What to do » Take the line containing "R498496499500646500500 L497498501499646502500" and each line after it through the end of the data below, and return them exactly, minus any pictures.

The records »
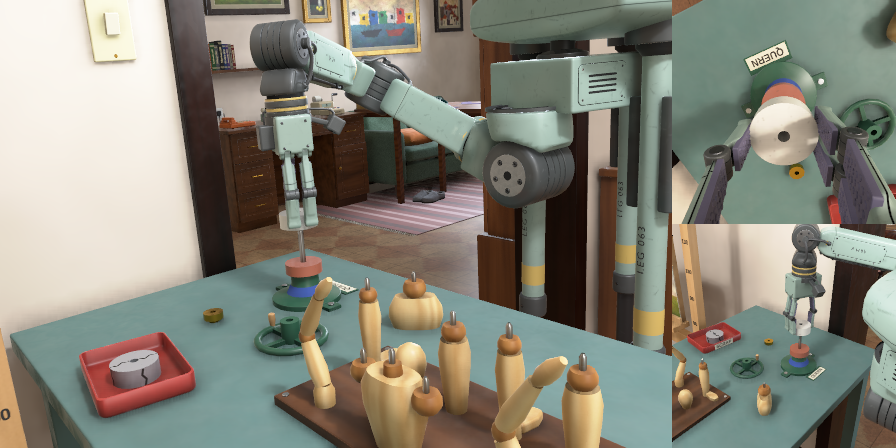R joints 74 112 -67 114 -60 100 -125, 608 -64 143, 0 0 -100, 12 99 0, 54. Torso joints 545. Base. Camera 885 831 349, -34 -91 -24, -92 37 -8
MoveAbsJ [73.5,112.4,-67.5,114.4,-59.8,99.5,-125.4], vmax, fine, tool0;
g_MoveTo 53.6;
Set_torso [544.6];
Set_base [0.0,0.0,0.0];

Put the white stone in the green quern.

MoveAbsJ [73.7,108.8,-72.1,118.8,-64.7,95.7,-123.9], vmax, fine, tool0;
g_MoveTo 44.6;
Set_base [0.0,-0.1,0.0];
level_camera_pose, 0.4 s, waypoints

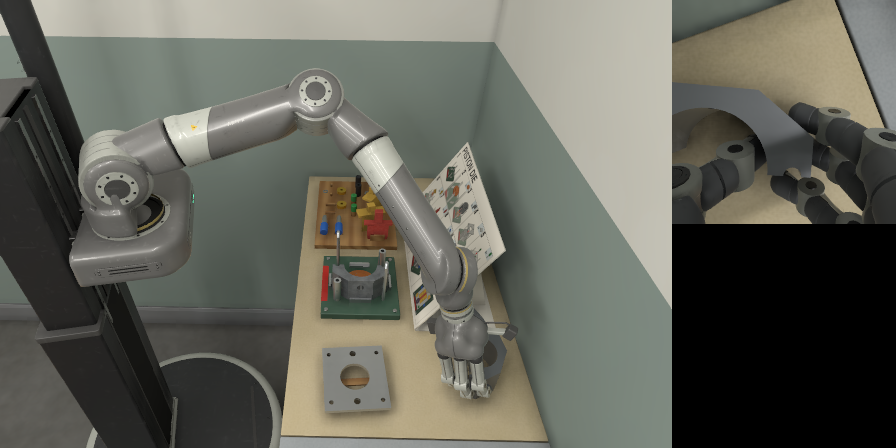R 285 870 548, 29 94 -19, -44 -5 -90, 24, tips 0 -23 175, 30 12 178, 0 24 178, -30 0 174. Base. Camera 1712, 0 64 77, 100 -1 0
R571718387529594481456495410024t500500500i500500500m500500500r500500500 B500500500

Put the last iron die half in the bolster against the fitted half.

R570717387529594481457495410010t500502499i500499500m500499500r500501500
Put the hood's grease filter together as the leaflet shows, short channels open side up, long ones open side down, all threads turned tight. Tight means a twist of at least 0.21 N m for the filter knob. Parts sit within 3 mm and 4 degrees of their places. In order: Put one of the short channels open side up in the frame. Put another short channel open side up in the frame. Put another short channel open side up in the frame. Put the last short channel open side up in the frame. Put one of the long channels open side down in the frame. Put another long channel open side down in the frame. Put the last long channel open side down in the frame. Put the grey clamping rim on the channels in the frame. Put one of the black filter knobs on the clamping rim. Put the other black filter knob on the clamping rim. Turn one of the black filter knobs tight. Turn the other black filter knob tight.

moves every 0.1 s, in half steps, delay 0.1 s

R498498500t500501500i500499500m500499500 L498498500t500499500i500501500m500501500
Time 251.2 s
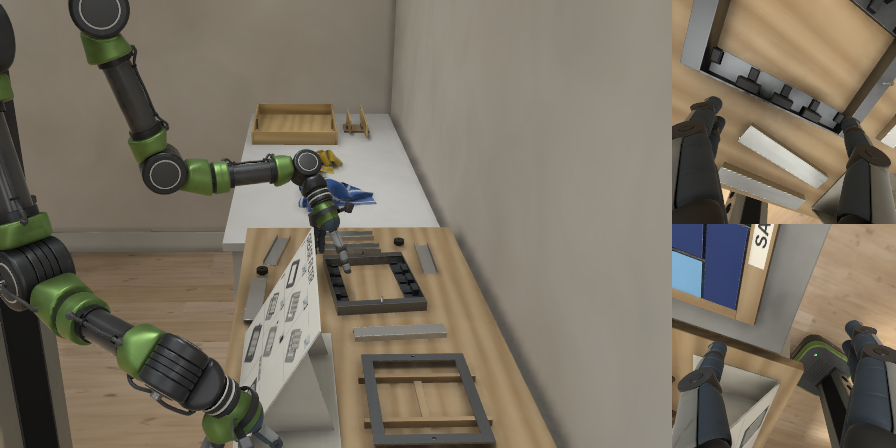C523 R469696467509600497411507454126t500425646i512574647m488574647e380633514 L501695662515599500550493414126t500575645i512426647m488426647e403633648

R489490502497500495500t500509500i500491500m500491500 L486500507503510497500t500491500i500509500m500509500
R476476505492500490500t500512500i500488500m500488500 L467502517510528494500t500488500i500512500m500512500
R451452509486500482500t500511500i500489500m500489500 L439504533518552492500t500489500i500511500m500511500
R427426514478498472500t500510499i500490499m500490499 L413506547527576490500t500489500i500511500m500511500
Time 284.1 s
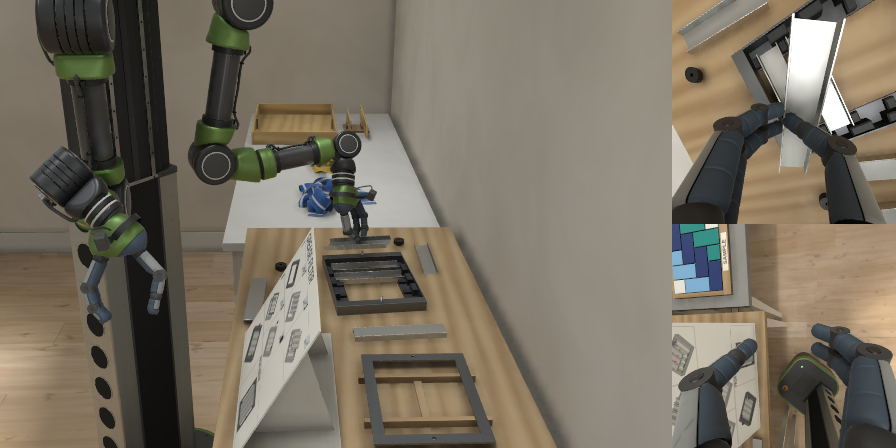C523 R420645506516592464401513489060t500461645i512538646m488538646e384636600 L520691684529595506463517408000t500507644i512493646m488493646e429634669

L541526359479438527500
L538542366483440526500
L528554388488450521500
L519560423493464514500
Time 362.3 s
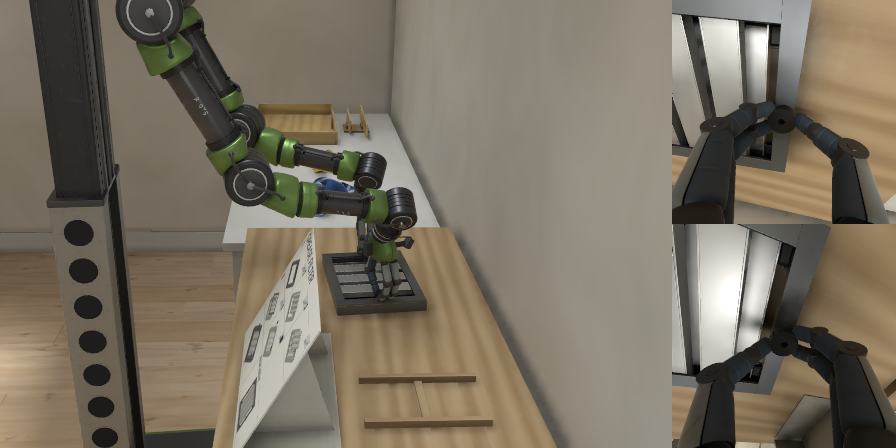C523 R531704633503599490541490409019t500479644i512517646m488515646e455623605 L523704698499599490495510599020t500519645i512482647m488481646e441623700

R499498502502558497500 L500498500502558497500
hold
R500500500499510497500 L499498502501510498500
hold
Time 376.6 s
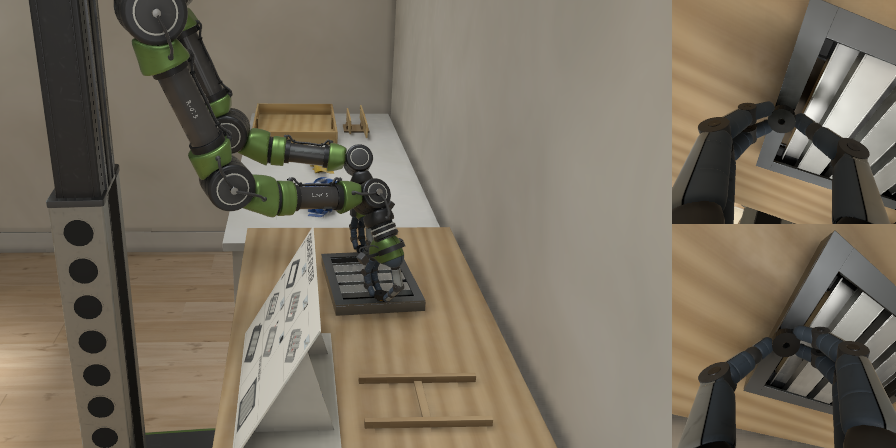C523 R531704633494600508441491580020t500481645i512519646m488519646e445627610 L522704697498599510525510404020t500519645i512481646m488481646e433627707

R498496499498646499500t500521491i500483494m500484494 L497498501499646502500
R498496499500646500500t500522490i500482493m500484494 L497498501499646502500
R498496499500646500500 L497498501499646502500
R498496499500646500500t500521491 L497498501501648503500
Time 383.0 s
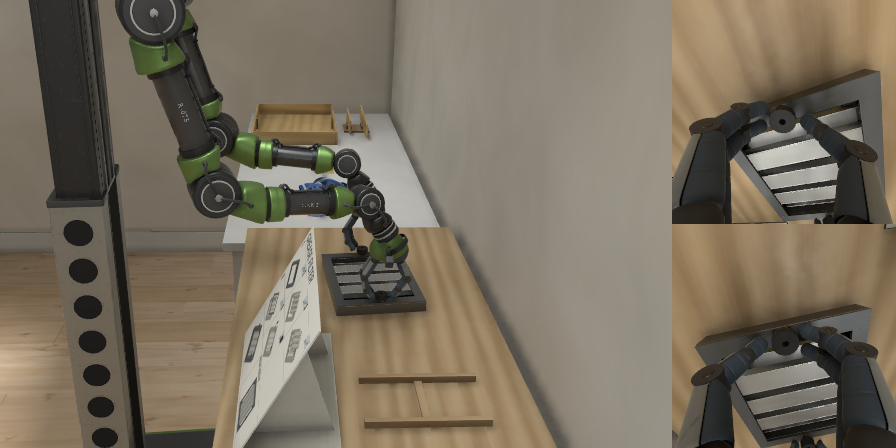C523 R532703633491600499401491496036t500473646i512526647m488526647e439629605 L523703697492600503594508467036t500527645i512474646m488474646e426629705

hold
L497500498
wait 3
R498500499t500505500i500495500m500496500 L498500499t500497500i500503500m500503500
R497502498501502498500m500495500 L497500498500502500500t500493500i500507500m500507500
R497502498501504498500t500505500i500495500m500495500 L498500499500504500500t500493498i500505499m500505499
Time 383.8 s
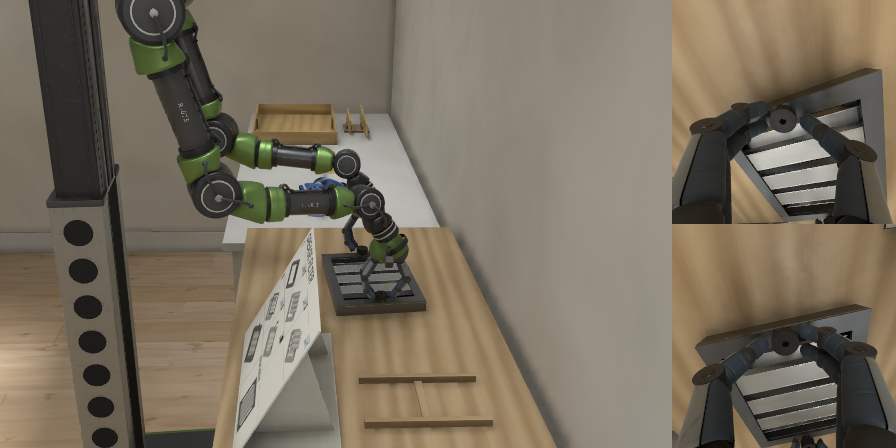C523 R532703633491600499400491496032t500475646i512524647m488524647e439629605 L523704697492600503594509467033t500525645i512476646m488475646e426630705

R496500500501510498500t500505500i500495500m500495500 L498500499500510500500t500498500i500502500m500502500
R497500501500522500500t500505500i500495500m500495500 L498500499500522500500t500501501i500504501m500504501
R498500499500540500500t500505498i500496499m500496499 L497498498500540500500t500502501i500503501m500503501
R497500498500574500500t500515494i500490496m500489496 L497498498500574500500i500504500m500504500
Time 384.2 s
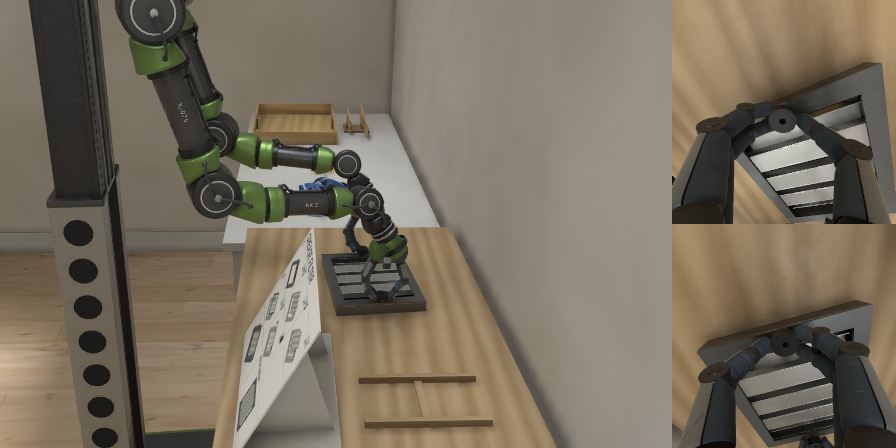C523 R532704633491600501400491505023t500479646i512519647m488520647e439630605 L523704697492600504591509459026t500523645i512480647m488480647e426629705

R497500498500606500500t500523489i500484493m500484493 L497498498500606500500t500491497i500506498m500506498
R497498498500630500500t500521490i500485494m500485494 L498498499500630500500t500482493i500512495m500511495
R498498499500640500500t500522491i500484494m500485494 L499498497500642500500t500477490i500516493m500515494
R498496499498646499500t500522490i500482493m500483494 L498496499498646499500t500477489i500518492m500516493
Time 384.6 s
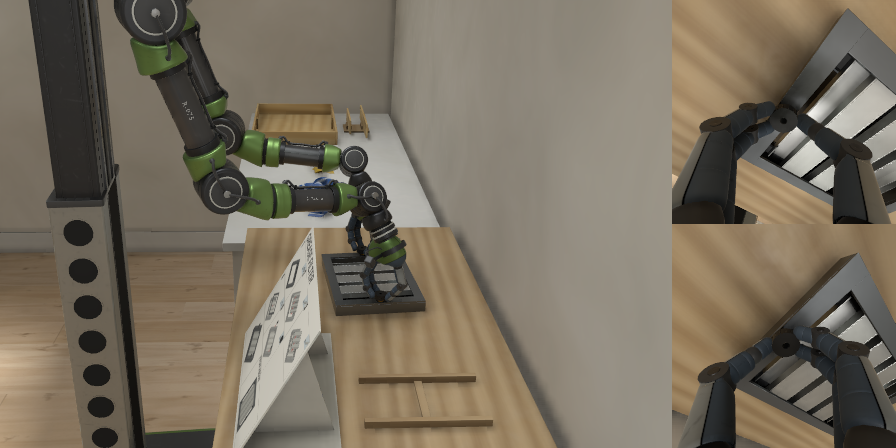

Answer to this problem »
R498496499500646500500 L497498501499646502500
R498496499500646500500t500521491 L497498501501648503500
Time 383.0 s
C523 R532703633491600499401491496036t500473646i512526647m488526647e439629605 L523703697492600503594508467036t500527645i512474646m488474646e426629705

hold
L497500498
wait 3
R498500499t500505500i500495500m500496500 L498500499t500497500i500503500m500503500
R497502498501502498500m500495500 L497500498500502500500t500493500i500507500m500507500
R497502498501504498500t500505500i500495500m500495500 L498500499500504500500t500493498i500505499m500505499
Time 383.8 s
C523 R532703633491600499400491496032t500475646i512524647m488524647e439629605 L523704697492600503594509467033t500525645i512476646m488475646e426630705

R496500500501510498500t500505500i500495500m500495500 L498500499500510500500t500498500i500502500m500502500
R497500501500522500500t500505500i500495500m500495500 L498500499500522500500t500501501i500504501m500504501
R498500499500540500500t500505498i500496499m500496499 L497498498500540500500t500502501i500503501m500503501
R497500498500574500500t500515494i500490496m500489496 L497498498500574500500i500504500m500504500
Time 384.2 s
C523 R532704633491600501400491505023t500479646i512519647m488520647e439630605 L523704697492600504591509459026t500523645i512480647m488480647e426629705

R497500498500606500500t500523489i500484493m500484493 L497498498500606500500t500491497i500506498m500506498
R497498498500630500500t500521490i500485494m500485494 L498498499500630500500t500482493i500512495m500511495
R498498499500640500500t500522491i500484494m500485494 L499498497500642500500t500477490i500516493m500515494
R498496499498646499500t500522490i500482493m500483494 L498496499498646499500t500477489i500518492m500516493
Time 384.6 s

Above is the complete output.